Brief Review — How Transferable are Self-supervised Features in Medical Image Classification Tasks?

DVME, Aggregating SimCLR, SwAV, and DINO Features

3 min readNov 30, 2022

How Transferable are Self-supervised Features in Medical Image Classification Tasks?,
DVME, by Bayer AG, Germany
2021 ML4H (Sik-Ho Tsang @ Medium)
Self-Supervised Learning, Image Classification, Medical Image Analysis

Dynamic Visual Meta-Embedding (DVME) is proposed, boosting the performance by aggregating multiple feature information from SimCLR, SwAV, and DINO feature vectors.

Outline

Dynamic Visual Meta-Embedding (DVME)
Results

1. Dynamic Visual Meta-Embedding (DVME)

Dynamic Visual Meta-Embedding (DVME) is proposed, aggregating information by concatenating the embeddings of SimCLR, SwAV, and DINO pretrained models.
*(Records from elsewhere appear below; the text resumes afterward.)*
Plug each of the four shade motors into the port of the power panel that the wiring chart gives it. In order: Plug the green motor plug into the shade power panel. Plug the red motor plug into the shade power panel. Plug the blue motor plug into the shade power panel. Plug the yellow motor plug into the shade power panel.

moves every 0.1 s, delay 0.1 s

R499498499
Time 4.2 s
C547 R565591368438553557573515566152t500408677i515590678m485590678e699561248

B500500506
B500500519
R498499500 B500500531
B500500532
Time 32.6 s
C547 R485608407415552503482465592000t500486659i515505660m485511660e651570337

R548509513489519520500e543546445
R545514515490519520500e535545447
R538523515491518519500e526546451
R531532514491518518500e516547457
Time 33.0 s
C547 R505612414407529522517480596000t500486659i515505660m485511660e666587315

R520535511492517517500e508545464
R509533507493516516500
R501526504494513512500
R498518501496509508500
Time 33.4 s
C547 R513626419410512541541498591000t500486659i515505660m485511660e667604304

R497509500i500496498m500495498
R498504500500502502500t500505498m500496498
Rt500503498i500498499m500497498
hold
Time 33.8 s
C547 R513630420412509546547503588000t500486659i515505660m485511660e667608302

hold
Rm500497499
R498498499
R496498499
The embedding space is extracted from the last fully connected unit from SimCLR and SwAV with the dimension 2048.
For DINO, the embedding is constructed by concatenating the class token of the last four blocks results in the dimension of 1536.
Then, each embedding is projected into a fixed size of 512 and fed the concatenation of the resulting embedding into a self-attention module, which is the same as the ViT one, except that the attention is learned across different components of the meta-embedding instead of image patches.
The embedding space from attention module is concatenated and projected to a fixed dimension of 512.
The importance of each embedding component is learnt for a specific downstream task.

2. Results

2.1. Datasets

**Number of samples for different subtasks**

There are 4 datasets. Each generate small (S), medium (M) and full datasets, for low data regime (S, M) evaluation.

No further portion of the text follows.